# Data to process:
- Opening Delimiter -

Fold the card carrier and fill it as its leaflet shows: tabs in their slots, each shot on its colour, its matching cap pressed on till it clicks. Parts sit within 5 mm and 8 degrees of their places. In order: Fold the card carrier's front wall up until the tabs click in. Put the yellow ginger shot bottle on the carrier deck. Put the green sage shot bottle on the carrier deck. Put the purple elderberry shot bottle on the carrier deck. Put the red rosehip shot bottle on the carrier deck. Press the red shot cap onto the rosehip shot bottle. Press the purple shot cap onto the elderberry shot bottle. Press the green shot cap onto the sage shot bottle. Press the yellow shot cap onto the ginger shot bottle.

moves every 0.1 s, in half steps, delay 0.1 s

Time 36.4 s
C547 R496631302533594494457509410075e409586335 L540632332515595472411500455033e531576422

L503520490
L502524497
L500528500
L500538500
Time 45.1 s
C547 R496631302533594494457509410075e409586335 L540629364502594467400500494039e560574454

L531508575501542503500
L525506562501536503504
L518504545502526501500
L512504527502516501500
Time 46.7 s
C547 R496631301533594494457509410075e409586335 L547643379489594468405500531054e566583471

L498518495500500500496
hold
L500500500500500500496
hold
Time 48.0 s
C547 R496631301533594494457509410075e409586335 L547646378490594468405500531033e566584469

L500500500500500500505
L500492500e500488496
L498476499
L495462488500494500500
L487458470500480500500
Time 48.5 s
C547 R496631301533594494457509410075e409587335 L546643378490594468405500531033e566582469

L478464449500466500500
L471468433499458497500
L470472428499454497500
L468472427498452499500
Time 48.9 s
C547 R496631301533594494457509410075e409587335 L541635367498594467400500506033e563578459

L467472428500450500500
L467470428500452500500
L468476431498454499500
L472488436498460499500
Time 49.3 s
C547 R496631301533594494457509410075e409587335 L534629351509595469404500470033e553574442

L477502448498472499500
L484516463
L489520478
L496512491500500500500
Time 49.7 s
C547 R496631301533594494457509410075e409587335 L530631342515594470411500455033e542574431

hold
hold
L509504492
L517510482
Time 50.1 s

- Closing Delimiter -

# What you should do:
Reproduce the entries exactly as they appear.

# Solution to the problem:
Fold the card carrier and fill it as its leaflet shows: tabs in their slots, each shot on its colour, its matching cap pressed on till it clicks. Parts sit within 5 mm and 8 degrees of their places. In order: Fold the card carrier's front wall up until the tabs click in. Put the yellow ginger shot bottle on the carrier deck. Put the green sage shot bottle on the carrier deck. Put the purple elderberry shot bottle on the carrier deck. Put the red rosehip shot bottle on the carrier deck. Press the red shot cap onto the rosehip shot bottle. Press the purple shot cap onto the elderberry shot bottle. Press the green shot cap onto the sage shot bottle. Press the yellow shot cap onto the ginger shot bottle.

moves every 0.1 s, in half steps, delay 0.1 s

Time 36.4 s
C547 R496631302533594494457509410075e409586335 L540632332515595472411500455033e531576422

L503520490
L502524497
L500528500
L500538500
Time 45.1 s
C547 R496631302533594494457509410075e409586335 L540629364502594467400500494039e560574454

L531508575501542503500
L525506562501536503504
L518504545502526501500
L512504527502516501500
Time 46.7 s
C547 R496631301533594494457509410075e409586335 L547643379489594468405500531054e566583471

L498518495500500500496
hold
L500500500500500500496
hold
Time 48.0 s
C547 R496631301533594494457509410075e409586335 L547646378490594468405500531033e566584469

L500500500500500500505
L500492500e500488496
L498476499
L495462488500494500500
L487458470500480500500
Time 48.5 s
C547 R496631301533594494457509410075e409587335 L546643378490594468405500531033e566582469

L478464449500466500500
L471468433499458497500
L470472428499454497500
L468472427498452499500
Time 48.9 s
C547 R496631301533594494457509410075e409587335 L541635367498594467400500506033e563578459

L467472428500450500500
L467470428500452500500
L468476431498454499500
L472488436498460499500
Time 49.3 s
C547 R496631301533594494457509410075e409587335 L534629351509595469404500470033e553574442

L477502448498472499500
L484516463
L489520478
L496512491500500500500
Time 49.7 s
C547 R496631301533594494457509410075e409587335 L530631342515594470411500455033e542574431

hold
hold
L509504492
L517510482
Time 50.1 s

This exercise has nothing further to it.